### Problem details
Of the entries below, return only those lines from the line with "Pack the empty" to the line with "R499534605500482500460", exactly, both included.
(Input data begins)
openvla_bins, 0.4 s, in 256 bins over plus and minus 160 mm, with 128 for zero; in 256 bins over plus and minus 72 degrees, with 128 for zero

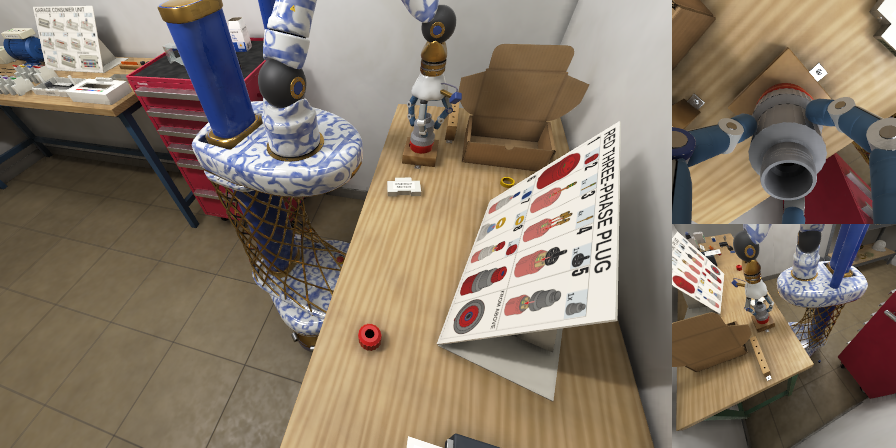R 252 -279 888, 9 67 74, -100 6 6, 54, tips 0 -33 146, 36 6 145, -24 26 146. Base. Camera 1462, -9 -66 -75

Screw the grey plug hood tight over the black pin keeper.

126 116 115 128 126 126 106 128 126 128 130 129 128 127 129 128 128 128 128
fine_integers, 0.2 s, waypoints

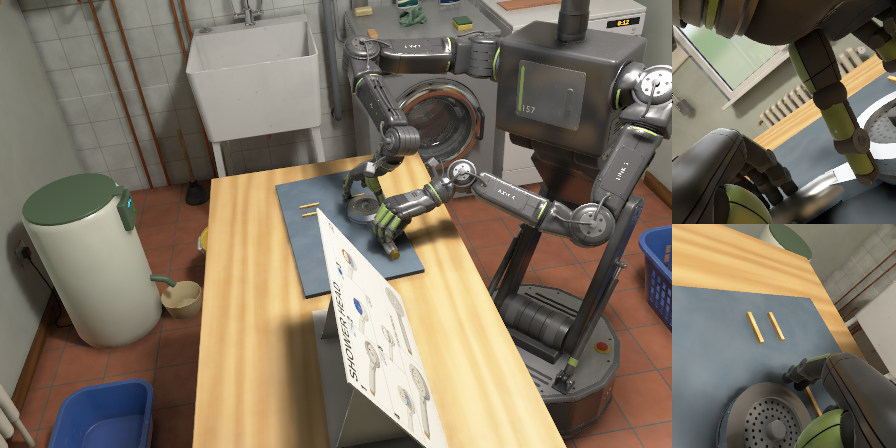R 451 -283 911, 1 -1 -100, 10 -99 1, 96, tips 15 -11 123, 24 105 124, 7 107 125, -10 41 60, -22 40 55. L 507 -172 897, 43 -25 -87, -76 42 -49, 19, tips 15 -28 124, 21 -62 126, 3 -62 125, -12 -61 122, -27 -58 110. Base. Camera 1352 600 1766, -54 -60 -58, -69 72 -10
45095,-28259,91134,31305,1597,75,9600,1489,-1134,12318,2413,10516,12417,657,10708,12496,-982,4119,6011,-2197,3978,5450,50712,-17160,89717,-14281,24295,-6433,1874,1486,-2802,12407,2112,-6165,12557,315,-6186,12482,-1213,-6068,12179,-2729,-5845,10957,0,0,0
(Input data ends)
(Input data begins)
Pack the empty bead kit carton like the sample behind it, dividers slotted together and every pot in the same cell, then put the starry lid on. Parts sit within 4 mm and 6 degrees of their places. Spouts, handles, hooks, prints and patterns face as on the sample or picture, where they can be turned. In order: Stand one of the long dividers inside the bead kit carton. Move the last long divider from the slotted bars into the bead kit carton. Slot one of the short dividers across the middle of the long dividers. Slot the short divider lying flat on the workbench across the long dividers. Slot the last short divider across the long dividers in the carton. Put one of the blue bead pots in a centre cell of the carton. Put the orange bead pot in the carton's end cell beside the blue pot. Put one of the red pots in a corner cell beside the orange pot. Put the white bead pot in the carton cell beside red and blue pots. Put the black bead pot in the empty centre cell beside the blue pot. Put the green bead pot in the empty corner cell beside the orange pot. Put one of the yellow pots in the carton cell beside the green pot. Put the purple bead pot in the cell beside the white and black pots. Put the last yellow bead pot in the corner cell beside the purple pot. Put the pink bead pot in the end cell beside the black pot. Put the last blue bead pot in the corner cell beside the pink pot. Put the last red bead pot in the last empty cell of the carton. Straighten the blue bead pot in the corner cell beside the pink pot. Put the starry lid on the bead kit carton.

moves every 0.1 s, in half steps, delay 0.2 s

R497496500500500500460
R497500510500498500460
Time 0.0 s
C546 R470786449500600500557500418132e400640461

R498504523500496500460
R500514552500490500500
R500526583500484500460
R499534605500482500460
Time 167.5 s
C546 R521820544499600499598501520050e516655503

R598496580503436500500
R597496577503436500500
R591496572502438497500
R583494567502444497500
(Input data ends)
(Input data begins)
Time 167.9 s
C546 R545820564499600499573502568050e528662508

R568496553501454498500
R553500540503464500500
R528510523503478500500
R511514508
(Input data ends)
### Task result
Pack the empty bead kit carton like the sample behind it, dividers slotted together and every pot in the same cell, then put the starry lid on. Parts sit within 4 mm and 6 degrees of their places. Spouts, handles, hooks, prints and patterns face as on the sample or picture, where they can be turned. In order: Stand one of the long dividers inside the bead kit carton. Move the last long divider from the slotted bars into the bead kit carton. Slot one of the short dividers across the middle of the long dividers. Slot the short divider lying flat on the workbench across the long dividers. Slot the last short divider across the long dividers in the carton. Put one of the blue bead pots in a centre cell of the carton. Put the orange bead pot in the carton's end cell beside the blue pot. Put one of the red pots in a corner cell beside the orange pot. Put the white bead pot in the carton cell beside red and blue pots. Put the black bead pot in the empty centre cell beside the blue pot. Put the green bead pot in the empty corner cell beside the orange pot. Put one of the yellow pots in the carton cell beside the green pot. Put the purple bead pot in the cell beside the white and black pots. Put the last yellow bead pot in the corner cell beside the purple pot. Put the pink bead pot in the end cell beside the black pot. Put the last blue bead pot in the corner cell beside the pink pot. Put the last red bead pot in the last empty cell of the carton. Straighten the blue bead pot in the corner cell beside the pink pot. Put the starry lid on the bead kit carton.

moves every 0.1 s, in half steps, delay 0.2 s

R497496500500500500460
R497500510500498500460
Time 0.0 s
C546 R470786449500600500557500418132e400640461

R498504523500496500460
R500514552500490500500
R500526583500484500460
R499534605500482500460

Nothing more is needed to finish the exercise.